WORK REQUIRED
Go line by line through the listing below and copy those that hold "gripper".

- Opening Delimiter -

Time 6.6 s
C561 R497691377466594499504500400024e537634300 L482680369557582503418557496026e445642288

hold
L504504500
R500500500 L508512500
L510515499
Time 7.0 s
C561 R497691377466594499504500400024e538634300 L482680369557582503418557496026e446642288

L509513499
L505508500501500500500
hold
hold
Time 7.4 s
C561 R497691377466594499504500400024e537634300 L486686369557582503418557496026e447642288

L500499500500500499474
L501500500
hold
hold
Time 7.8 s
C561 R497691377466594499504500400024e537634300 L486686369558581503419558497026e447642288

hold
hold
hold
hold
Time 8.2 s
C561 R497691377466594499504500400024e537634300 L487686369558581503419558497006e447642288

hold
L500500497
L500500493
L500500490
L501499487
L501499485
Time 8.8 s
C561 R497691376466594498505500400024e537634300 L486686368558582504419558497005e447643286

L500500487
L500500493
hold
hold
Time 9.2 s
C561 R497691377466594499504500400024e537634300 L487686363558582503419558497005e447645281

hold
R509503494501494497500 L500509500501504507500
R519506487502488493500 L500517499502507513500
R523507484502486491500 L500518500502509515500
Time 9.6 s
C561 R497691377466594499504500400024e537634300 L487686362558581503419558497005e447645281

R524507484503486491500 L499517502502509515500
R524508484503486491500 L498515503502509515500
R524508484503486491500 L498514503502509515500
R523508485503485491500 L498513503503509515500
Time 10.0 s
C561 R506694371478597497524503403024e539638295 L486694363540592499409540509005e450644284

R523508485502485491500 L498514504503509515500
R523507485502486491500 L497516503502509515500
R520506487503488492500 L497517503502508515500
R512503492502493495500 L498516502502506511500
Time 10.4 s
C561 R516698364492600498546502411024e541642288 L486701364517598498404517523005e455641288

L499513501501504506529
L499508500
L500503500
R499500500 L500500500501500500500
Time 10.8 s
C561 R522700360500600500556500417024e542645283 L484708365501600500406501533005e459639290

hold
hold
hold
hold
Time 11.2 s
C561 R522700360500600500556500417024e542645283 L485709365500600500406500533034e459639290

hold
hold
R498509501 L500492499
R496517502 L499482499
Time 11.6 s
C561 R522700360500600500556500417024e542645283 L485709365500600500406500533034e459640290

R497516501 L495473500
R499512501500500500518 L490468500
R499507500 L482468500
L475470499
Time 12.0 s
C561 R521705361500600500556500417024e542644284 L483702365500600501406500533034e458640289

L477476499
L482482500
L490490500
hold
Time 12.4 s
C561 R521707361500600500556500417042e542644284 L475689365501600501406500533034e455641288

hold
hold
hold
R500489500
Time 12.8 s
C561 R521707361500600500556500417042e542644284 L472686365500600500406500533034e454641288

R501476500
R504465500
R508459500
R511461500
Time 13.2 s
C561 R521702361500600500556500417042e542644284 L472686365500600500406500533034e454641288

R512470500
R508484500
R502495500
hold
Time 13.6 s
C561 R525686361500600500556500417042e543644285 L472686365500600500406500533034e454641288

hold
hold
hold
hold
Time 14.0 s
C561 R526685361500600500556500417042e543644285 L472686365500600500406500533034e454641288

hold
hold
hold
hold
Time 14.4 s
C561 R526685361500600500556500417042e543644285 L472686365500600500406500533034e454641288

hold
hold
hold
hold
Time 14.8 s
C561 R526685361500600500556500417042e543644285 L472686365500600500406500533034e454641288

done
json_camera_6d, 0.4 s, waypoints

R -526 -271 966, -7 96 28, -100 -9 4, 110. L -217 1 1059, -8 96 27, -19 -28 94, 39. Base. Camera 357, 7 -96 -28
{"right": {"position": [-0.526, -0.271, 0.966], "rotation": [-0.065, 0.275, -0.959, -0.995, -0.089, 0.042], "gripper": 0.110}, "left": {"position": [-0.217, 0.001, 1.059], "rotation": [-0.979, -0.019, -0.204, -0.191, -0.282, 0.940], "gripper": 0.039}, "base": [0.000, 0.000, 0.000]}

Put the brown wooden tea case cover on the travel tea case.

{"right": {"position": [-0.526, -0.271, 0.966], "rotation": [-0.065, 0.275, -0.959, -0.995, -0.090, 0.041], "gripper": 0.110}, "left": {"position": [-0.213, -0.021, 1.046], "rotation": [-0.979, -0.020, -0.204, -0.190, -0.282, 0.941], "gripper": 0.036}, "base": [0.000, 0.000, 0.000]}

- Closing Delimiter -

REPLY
{"right": {"position": [-0.526, -0.271, 0.966], "rotation": [-0.065, 0.275, -0.959, -0.995, -0.089, 0.042], "gripper": 0.110}, "left": {"position": [-0.217, 0.001, 1.059], "rotation": [-0.979, -0.019, -0.204, -0.191, -0.282, 0.940], "gripper": 0.039}, "base": [0.000, 0.000, 0.000]}
{"right": {"position": [-0.526, -0.271, 0.966], "rotation": [-0.065, 0.275, -0.959, -0.995, -0.090, 0.041], "gripper": 0.110}, "left": {"position": [-0.213, -0.021, 1.046], "rotation": [-0.979, -0.020, -0.204, -0.190, -0.282, 0.941], "gripper": 0.036}, "base": [0.000, 0.000, 0.000]}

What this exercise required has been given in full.